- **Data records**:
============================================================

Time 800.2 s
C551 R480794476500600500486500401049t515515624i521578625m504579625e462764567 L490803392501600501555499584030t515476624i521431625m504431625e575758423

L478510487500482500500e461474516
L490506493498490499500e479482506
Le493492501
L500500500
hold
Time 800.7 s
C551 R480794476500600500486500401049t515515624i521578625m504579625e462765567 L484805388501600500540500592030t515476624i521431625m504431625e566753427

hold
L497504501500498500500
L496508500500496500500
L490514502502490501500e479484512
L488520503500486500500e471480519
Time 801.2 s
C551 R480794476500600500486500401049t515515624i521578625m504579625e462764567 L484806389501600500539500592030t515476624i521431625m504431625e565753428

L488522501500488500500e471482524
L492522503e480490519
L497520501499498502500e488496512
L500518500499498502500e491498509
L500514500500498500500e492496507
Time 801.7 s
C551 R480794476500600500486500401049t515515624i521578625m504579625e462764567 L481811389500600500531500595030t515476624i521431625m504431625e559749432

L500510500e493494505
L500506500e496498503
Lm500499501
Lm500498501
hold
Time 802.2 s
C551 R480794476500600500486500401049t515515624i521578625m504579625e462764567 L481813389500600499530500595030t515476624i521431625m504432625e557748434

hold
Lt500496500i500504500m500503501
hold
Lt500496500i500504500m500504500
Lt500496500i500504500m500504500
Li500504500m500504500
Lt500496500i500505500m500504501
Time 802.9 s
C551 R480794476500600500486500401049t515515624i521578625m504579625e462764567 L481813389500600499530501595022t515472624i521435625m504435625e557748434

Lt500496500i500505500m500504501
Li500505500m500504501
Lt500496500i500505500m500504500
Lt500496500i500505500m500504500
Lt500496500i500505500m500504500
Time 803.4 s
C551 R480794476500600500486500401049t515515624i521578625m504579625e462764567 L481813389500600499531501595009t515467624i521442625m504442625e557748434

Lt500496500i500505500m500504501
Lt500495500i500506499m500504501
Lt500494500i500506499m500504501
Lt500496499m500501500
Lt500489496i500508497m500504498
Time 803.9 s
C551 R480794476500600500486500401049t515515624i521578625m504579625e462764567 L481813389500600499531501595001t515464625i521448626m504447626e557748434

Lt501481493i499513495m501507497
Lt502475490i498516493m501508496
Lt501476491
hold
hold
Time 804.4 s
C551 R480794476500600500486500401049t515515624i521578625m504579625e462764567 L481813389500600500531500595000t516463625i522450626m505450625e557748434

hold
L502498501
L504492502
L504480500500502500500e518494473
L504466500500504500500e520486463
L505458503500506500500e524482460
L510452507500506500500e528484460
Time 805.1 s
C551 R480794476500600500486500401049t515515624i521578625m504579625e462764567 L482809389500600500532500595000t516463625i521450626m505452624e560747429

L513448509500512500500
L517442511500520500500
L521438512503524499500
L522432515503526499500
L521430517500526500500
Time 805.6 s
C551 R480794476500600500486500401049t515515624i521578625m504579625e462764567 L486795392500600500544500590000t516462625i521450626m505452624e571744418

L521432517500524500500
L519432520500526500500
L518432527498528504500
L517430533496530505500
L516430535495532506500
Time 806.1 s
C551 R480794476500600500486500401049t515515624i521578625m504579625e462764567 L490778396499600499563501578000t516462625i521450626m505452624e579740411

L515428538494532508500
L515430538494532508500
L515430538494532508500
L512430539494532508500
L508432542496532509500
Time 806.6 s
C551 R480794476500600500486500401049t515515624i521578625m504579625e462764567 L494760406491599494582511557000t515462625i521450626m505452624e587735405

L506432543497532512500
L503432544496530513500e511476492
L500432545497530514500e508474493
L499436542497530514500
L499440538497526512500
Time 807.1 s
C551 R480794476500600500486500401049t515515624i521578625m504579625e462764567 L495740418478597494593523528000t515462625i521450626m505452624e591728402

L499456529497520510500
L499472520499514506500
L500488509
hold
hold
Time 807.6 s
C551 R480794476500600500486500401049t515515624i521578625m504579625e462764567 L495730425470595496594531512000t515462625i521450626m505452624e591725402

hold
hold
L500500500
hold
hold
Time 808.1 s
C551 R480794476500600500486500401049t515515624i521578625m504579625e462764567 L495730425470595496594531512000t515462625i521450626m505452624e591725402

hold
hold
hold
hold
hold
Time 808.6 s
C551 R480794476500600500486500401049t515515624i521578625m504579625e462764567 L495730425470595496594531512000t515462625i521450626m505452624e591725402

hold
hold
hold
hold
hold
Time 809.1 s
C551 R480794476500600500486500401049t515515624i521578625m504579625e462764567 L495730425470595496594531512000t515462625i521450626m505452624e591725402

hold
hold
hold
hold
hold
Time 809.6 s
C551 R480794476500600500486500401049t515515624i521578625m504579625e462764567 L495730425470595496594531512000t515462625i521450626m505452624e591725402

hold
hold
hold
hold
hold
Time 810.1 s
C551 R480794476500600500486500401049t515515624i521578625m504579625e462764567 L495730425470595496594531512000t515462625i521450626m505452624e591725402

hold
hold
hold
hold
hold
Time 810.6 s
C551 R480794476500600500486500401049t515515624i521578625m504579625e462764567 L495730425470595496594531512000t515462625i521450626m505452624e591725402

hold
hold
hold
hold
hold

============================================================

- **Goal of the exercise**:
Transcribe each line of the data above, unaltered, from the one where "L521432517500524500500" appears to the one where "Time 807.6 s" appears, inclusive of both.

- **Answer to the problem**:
L521432517500524500500
L519432520500526500500
L518432527498528504500
L517430533496530505500
L516430535495532506500
Time 806.1 s
C551 R480794476500600500486500401049t515515624i521578625m504579625e462764567 L490778396499600499563501578000t516462625i521450626m505452624e579740411

L515428538494532508500
L515430538494532508500
L515430538494532508500
L512430539494532508500
L508432542496532509500
Time 806.6 s
C551 R480794476500600500486500401049t515515624i521578625m504579625e462764567 L494760406491599494582511557000t515462625i521450626m505452624e587735405

L506432543497532512500
L503432544496530513500e511476492
L500432545497530514500e508474493
L499436542497530514500
L499440538497526512500
Time 807.1 s
C551 R480794476500600500486500401049t515515624i521578625m504579625e462764567 L495740418478597494593523528000t515462625i521450626m505452624e591728402

L499456529497520510500
L499472520499514506500
L500488509
hold
hold
Time 807.6 s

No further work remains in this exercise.